— Благодарю вас, нет, — медленно повторила она и раскрыла сухие синие глаза. — Я здесь выросла, в этом вот поселочке. Приезжала с фронта на три дня. Здесь живет моя мать, она ужасно, ужасно старенькая. И вот я ей ничего не сказала. Пробыла три дня и…
Женщина едва успела сомкнуть рот: новая спазма сковала ей горло, и несколько секунд она мучительно преодолевала ее, багровея и не опуская глаз, в которых теперь блестела диковатая, почти животная боль.
Предчувствие горя охватило Веру с такой определенностью, что ей стало трудно дышать. И действительно, женщина сказала своим монотонным голосом:
— У меня убили сына, единственного.
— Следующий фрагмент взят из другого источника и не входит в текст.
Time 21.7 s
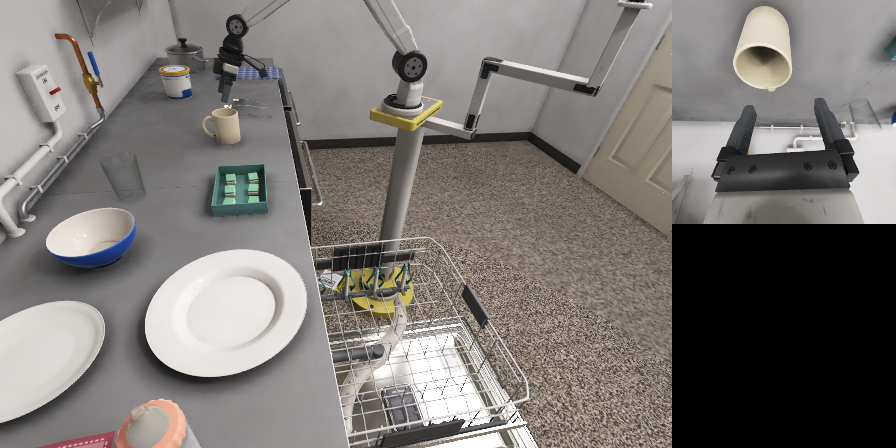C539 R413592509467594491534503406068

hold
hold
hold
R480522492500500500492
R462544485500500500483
Семь месяцев тому назад.
Вера вздрогнула и едва не выронила корзиночку. Но женщина смотрела в окно и совсем не заметила ее судорожного движения.
— Для мамы Ванюша тоже был сыном, единственным внуком. И вообще всем на свете. Она его выходила, а я училась, потом работала. Муж у меня умер. И у меня и у мамы было всей семьи один мой Ванюша. И вот я ничего ей не сказала. Я бы ее убила. Все это осталось во мне. Я упросила маму не провожать меня: боялась именно за эти последние минуты. И правда: я не могу больше…
Женщина взглянула на Веру, — лицо у нее было усталое, измученное, с полуоткрытым ртом.
— Я больше не могу.
— Говорите, — поспешно сказала Вера. Она положила рядом с собой, на лавку, пустую корзиночку и ветку клена. — Говорите же.
Женщина отвернула манжету гимнастерки и взглянула на часы.
— Полтора часа до Москвы. Но мне надо сказать, непременно. Я бы все равно и не вам, я бы все равно сказала. Я хотела в лес пойти, там говорить, дереву, что ли. Так что вы можете не слушать.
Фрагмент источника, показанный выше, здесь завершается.